Staring wide-eyed and terrified out through her locked protective window, a big sign commands all comers, “WARNING: POSITIVELY DO NOT TOUCH.” Was that message actually aimed not at the foolish museum-going public, but at Evil Ed himself? A young mother disguising her baby as a demonic moving doll just so she wouldn’t end up getting poked and impregnated by Ed Warren too seems like an extreme measure to resort to, but these were extreme circumstances.

It’s okay. You can take your Raggedy disguise off and come out now, Little Baby Ann. Uncle Eddie is dead now. And if you do it this month of all months, there are thousands upon thousands of people out there who’ve got your back at the moment. Look, they’re all busily mincing around the nation at gay parades and openly approaching confused children while dressed in pink sparkly shirts saying “Protect the Dolls!” on them just to prove it. People like that definitely aren’t any dangerous, child-grooming pedophiles like Uncle Ed was!

A BLAIR IN THE SKY
A much less pedo-related paranormal artifact with potential for future display in the Warrens’ Occult Museum has just been captured in Colombia: a silvery metallic sphere recorded on camera flying over the town of Buga before landing and being retrieved by a passing ufologist. Locals claim it is of ET origin, albeit covered in letters from ancient human alphabets.

Using AI, “scientists” determined that the alien message read as follows: “The origin of birth through union and energy in the cycle of transformation, meeting point of unity, expansion, and consciousness—individual consciousness.” That seemed essentially meaningless, so the ufologists called in the true experts in the speaking of indecipherable nonhuman languages: Democrat Party politicians. “I think it means ‘Hey, you motherfuckers!’” explained Sen. Elissa Slotkin, cautiously.
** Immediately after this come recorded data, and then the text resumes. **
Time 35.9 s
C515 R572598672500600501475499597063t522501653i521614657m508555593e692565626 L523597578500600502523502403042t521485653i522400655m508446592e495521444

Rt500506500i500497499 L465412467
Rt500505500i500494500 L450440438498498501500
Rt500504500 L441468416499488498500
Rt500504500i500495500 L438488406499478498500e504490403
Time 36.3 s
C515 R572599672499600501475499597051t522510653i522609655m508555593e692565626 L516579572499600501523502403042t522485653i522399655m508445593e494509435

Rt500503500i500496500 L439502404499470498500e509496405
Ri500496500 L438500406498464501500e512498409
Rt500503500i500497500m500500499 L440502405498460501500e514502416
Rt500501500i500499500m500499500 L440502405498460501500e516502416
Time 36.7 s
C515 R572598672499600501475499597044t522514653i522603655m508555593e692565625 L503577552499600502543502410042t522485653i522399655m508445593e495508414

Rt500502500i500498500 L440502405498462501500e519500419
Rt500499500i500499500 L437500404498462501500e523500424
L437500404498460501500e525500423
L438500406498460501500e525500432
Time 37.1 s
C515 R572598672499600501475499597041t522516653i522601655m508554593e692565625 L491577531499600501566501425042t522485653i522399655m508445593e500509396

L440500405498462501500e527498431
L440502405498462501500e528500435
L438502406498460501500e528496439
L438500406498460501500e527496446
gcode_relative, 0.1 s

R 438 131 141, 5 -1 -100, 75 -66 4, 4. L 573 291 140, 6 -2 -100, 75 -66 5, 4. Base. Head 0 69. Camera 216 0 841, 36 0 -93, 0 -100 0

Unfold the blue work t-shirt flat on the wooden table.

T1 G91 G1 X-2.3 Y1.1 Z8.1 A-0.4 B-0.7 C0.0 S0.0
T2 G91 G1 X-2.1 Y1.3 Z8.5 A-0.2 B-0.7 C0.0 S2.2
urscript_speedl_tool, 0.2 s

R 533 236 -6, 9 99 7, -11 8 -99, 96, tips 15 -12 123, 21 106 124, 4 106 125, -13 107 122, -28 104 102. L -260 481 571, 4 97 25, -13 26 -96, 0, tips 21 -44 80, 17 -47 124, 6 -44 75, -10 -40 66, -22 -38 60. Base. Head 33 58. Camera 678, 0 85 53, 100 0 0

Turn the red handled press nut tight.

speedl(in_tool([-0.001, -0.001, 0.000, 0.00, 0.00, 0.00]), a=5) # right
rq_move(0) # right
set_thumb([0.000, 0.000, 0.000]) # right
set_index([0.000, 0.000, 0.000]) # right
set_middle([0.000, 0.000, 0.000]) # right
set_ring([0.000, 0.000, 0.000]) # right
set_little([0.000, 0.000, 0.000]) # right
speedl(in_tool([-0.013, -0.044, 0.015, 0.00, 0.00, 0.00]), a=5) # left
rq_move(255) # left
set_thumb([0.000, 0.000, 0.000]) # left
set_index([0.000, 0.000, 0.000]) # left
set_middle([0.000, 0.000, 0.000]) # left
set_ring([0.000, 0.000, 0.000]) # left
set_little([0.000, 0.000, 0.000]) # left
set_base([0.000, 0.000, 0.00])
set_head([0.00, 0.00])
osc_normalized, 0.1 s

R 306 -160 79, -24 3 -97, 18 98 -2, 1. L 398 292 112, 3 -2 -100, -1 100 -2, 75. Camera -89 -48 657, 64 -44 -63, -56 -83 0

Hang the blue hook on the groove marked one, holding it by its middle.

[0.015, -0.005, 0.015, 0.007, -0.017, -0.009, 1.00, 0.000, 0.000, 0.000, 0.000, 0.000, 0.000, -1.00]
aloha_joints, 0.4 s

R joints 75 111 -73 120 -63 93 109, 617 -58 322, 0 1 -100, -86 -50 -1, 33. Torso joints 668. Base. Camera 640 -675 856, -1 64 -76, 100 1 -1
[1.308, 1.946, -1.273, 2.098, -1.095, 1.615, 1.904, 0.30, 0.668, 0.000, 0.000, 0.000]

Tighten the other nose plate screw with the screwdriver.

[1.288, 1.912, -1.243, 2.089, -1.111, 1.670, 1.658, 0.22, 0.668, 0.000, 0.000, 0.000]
As for how true this whole story is, meanwhile…it should be noted the report on the UFO in the New York Post was written by someone called Anthony Blair. The last time the world listened to someone called Tony Blair about some alien power’s strange military technology, we ended up knee-deep in a senseless war in Iraq. If you were a journalist and you wished to possess some real credibility to your name, you’d be better off having been christened Pikachu.